= Steve Phillips (writer) =

American writer and activist

Steve Phillips is an American social critic, attorney and political activist. He is the founder of Democracy in Color, a multimedia platform on race and politics, and the host of Democracy in Color with Steve Phillips, a color-conscious political podcast.

Phillips is a New York Times bestselling author of three books on race and politics in the United States. He is also a regular columnist for The Nation and The Guardian, and has published opinion pieces in The New York Times. He has appeared on multiple national radio and television networks, including CNN, MSNBC, NBC, and C-SPAN. Phillips currently splits his time between San Francisco and Washington, D.C.

==Early life and education==
Phillips was born and raised in Cleveland Heights, Ohio. He is a graduate of Stanford University and University of California College of the Law, San Francisco.

==Career==
===San Francisco Board of Education===
In 1992, at the age of 28, he became the youngest person ever elected to public office in San Francisco when he won a seat on the San Francisco Board of Education. He went on to serve as president of the Board of Education.

===Democracy in Color===
Democracy in Color is a political media organization focused on political strategy and analysis at the intersection of race and politics. Phillips founded Democracy in Color in 2016, and is the host of the Democracy in Color with Steve Phillips podcast.

In July 2016, Democracy in Color organized the first-ever panel on women of color in politics at that year's Democratic National Convention. In January 2017, Democracy in Color hosted the only Democratic National Committee Chair candidates forum focused on race and diversity.

===Democratic Party audit===
In 2014, Phillips co-authored the first-ever audit of Democratic Party spending. He was named one of “America’s Top 50 Influencers” by Campaigns and Elections magazine.

==Books==
- Brown Is The New White
Brown Is the New White: How the Demographic Revolution Has Created a New American Majority made the New York Times bestseller list in March 2016 and Washington Post bestseller list in February 2016.

- How We Win the Civil War
How We Win the Civil War: Securing a Multiracial Democracy and Ending White Supremacy for Good was published in October 2022 from New Press. It was a Porchlight Books bestseller.

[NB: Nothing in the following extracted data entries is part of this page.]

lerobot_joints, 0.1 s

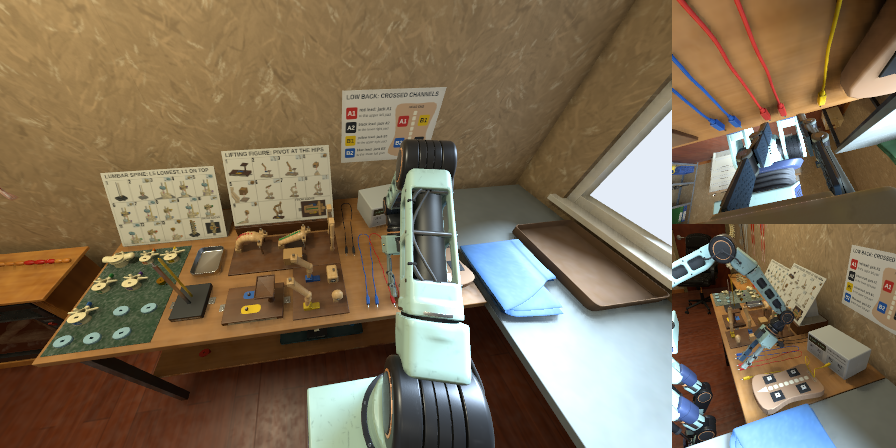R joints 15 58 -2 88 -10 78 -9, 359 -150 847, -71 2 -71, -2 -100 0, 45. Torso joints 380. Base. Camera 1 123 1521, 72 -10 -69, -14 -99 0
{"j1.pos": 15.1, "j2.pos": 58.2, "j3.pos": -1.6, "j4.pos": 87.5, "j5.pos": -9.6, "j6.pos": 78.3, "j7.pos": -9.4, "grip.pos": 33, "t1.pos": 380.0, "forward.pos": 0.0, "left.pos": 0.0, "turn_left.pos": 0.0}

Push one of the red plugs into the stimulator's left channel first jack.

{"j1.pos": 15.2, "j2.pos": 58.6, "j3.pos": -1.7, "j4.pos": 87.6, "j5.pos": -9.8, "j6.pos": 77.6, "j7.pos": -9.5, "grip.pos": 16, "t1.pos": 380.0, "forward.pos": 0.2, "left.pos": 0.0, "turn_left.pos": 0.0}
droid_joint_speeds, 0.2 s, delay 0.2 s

- Are White Men Smarter Than Everybody Else?
Are White Men Smarter Than Everybody Else?: Playing Offense in the Fight for Racial Justice in America was published in April 2026 from New Press. In the book, Phillips introduces a concept that he dubs "Straight White American Male Preference" or S.W.A.M.P.

==Personal life==
Phillips was married to the late social justice philanthropist Susan Sandler.

In 2008, Phillips began competing in marathons in San Francisco, and has completed 22 of those runs.